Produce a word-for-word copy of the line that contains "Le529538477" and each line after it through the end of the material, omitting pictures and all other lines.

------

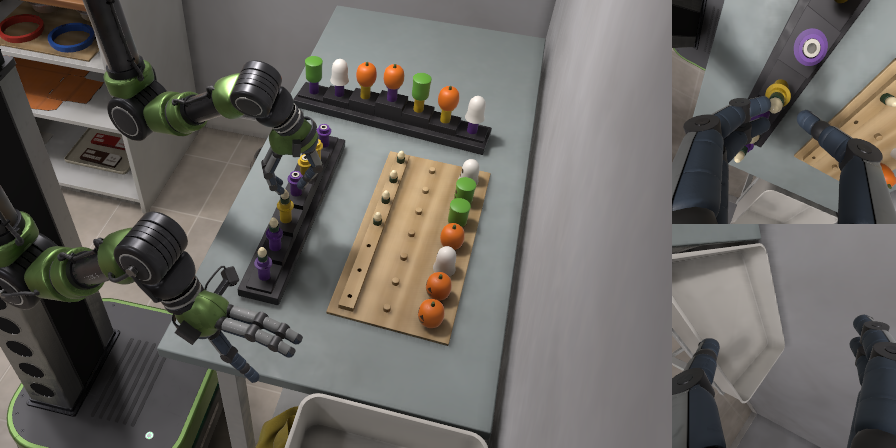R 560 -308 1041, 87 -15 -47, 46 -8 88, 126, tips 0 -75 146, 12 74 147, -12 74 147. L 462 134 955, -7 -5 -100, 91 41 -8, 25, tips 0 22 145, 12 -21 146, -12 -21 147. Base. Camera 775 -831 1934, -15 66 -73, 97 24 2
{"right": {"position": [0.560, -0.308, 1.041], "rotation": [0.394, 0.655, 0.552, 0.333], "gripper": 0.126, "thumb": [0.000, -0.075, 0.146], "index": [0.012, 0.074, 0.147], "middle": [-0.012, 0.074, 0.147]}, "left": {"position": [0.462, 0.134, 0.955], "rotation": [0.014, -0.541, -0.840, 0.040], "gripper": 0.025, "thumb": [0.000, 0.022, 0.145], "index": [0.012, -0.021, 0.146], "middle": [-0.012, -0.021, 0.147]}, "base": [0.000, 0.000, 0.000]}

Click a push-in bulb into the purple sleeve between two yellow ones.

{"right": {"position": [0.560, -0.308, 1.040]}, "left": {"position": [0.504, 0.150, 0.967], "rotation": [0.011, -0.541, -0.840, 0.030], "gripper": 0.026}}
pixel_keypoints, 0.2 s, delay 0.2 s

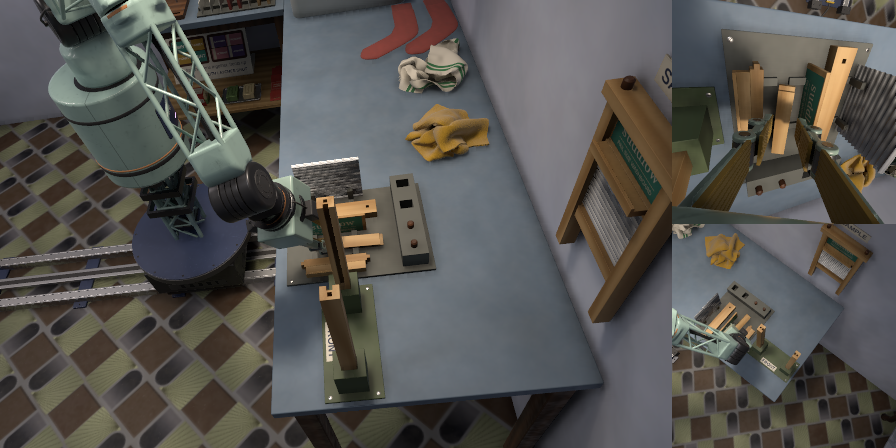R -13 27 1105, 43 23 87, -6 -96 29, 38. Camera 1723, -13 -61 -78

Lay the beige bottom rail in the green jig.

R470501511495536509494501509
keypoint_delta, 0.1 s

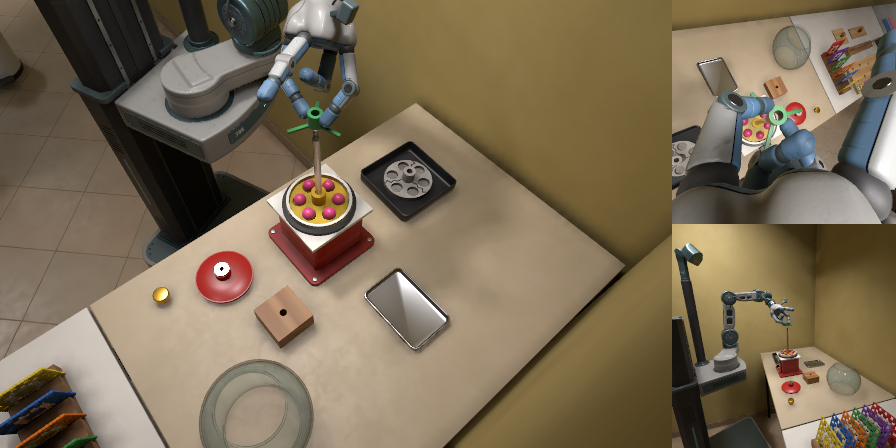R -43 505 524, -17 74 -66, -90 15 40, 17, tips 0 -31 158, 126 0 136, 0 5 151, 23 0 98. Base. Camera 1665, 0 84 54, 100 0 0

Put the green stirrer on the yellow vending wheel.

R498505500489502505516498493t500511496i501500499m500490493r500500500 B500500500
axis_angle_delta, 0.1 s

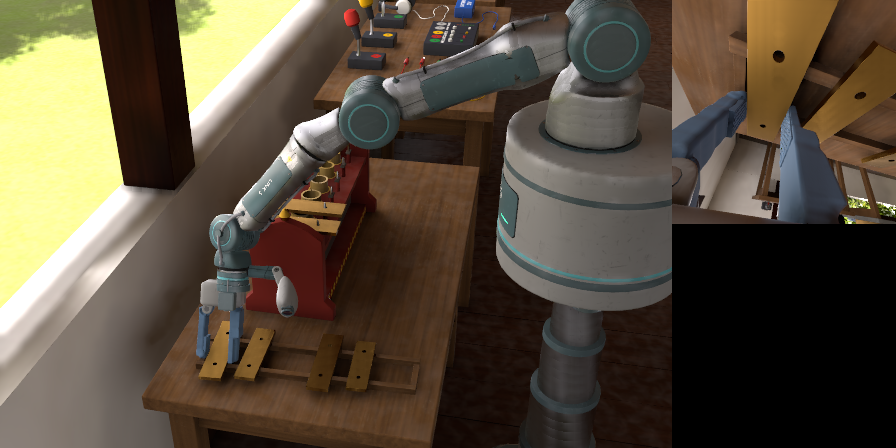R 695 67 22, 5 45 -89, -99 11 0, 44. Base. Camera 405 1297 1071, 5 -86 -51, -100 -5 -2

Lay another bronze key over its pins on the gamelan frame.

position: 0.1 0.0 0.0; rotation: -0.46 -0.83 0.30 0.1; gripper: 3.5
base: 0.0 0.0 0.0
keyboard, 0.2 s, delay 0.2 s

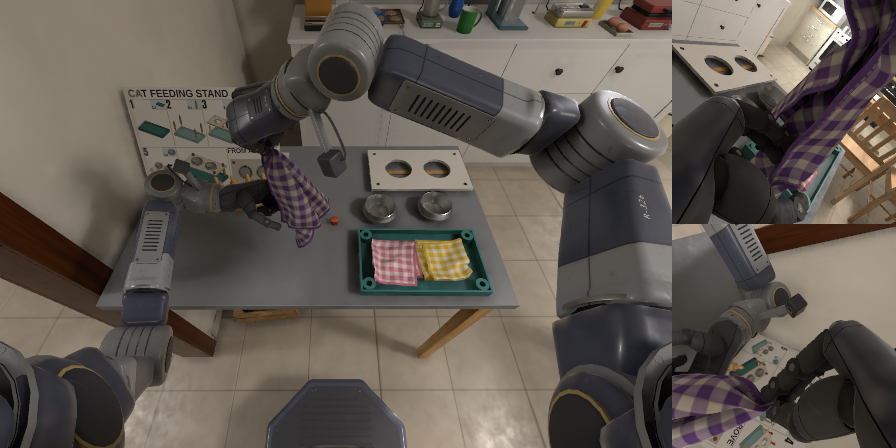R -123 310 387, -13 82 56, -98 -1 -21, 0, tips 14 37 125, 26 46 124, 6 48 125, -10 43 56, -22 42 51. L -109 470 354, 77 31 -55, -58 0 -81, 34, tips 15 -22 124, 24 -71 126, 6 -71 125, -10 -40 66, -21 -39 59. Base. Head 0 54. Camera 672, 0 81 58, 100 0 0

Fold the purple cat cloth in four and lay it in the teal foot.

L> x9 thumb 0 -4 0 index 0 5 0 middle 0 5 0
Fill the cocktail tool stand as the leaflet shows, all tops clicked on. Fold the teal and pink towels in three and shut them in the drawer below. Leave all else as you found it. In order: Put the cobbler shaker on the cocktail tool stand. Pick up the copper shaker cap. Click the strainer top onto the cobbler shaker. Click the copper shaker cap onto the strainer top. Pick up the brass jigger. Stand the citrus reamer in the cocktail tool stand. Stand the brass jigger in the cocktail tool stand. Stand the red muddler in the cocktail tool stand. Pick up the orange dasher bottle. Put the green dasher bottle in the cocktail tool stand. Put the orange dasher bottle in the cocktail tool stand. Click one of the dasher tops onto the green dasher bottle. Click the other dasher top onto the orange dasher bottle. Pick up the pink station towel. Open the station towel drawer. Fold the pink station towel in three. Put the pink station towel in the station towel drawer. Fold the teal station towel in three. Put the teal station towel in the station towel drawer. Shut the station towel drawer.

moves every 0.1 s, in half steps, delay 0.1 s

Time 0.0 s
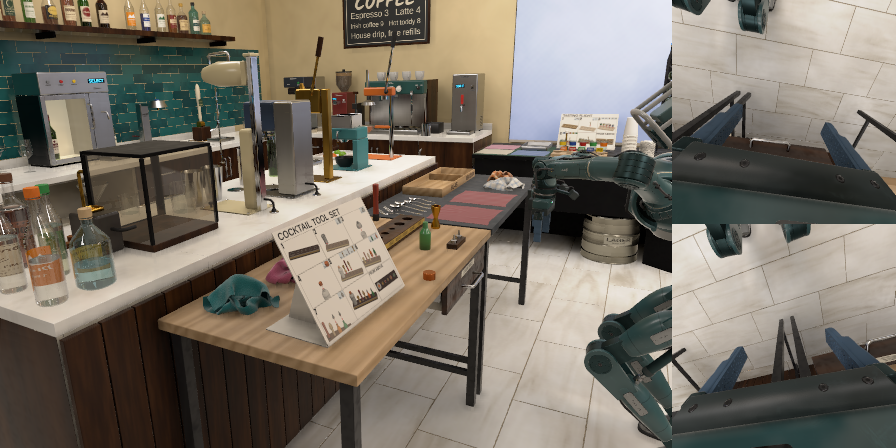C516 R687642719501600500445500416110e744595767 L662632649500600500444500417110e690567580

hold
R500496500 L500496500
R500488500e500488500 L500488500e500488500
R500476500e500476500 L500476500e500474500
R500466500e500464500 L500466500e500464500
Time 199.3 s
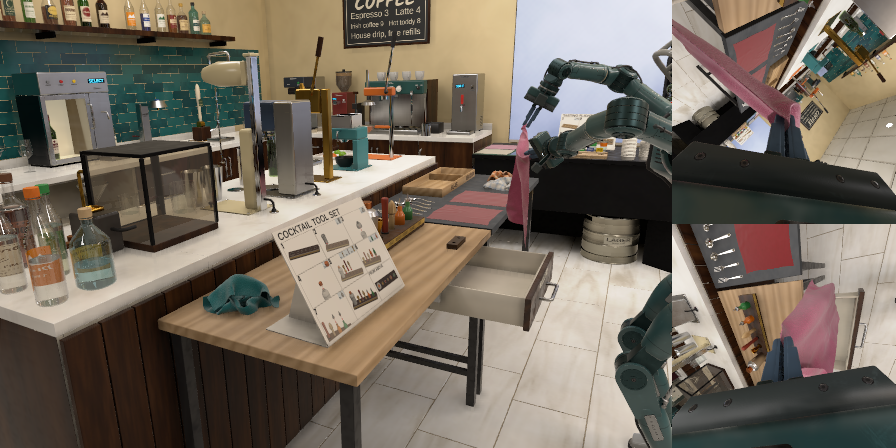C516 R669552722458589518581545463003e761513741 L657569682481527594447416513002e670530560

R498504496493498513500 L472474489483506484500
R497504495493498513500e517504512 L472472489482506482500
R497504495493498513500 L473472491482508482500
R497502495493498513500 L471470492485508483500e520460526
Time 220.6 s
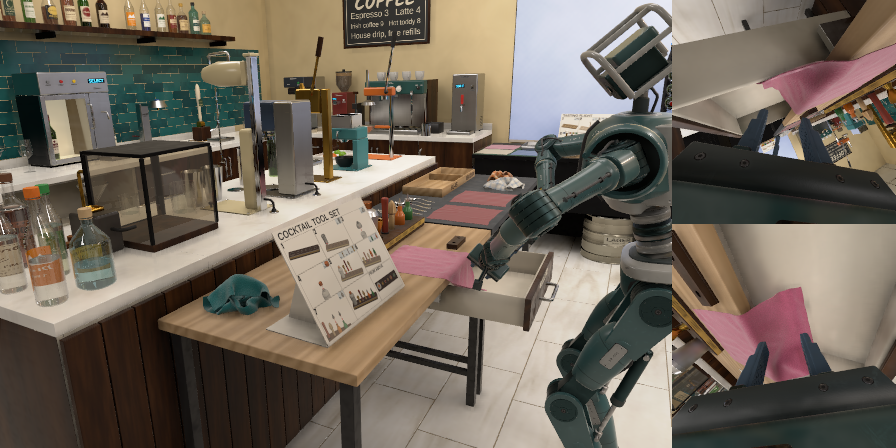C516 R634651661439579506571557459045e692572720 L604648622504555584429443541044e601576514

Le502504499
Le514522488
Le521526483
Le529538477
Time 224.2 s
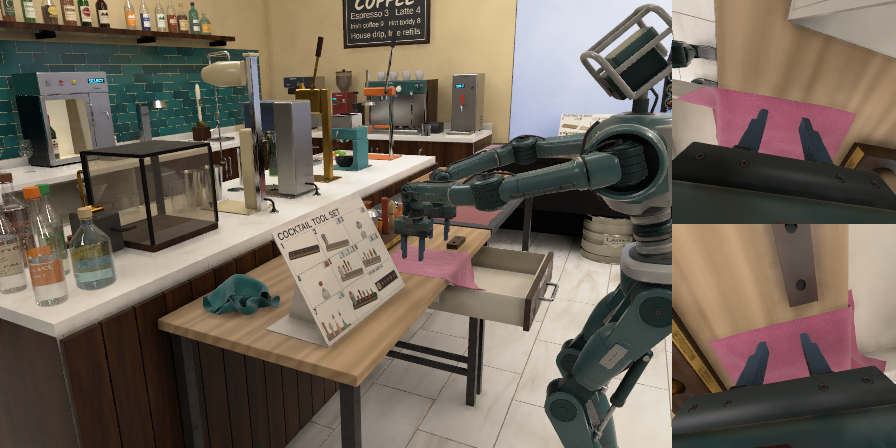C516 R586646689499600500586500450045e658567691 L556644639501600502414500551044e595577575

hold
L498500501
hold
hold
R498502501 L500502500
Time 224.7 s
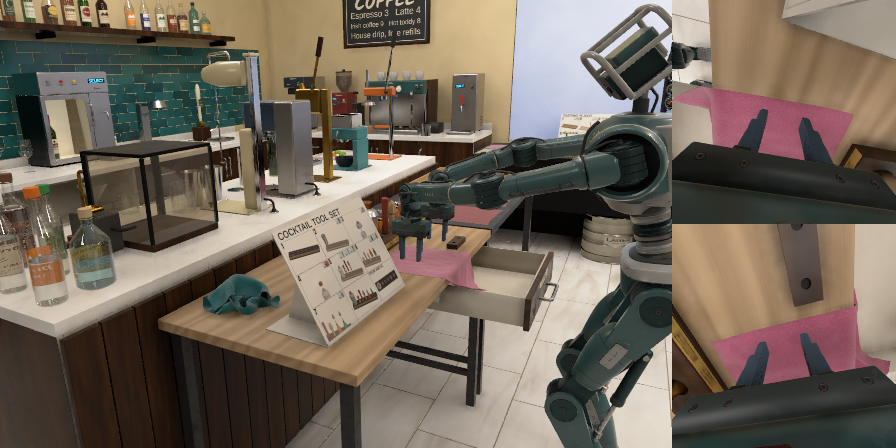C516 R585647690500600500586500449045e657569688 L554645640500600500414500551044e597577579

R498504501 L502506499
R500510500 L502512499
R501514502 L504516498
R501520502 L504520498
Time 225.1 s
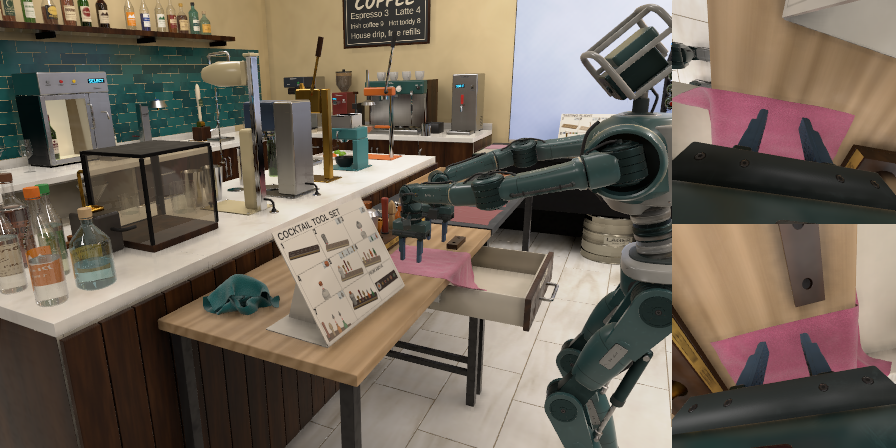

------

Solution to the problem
Le529538477
Time 224.2 s
C516 R586646689499600500586500450045e658567691 L556644639501600502414500551044e595577575

hold
L498500501
hold
hold
R498502501 L500502500
Time 224.7 s
C516 R585647690500600500586500449045e657569688 L554645640500600500414500551044e597577579

R498504501 L502506499
R500510500 L502512499
R501514502 L504516498
R501520502 L504520498
Time 225.1 s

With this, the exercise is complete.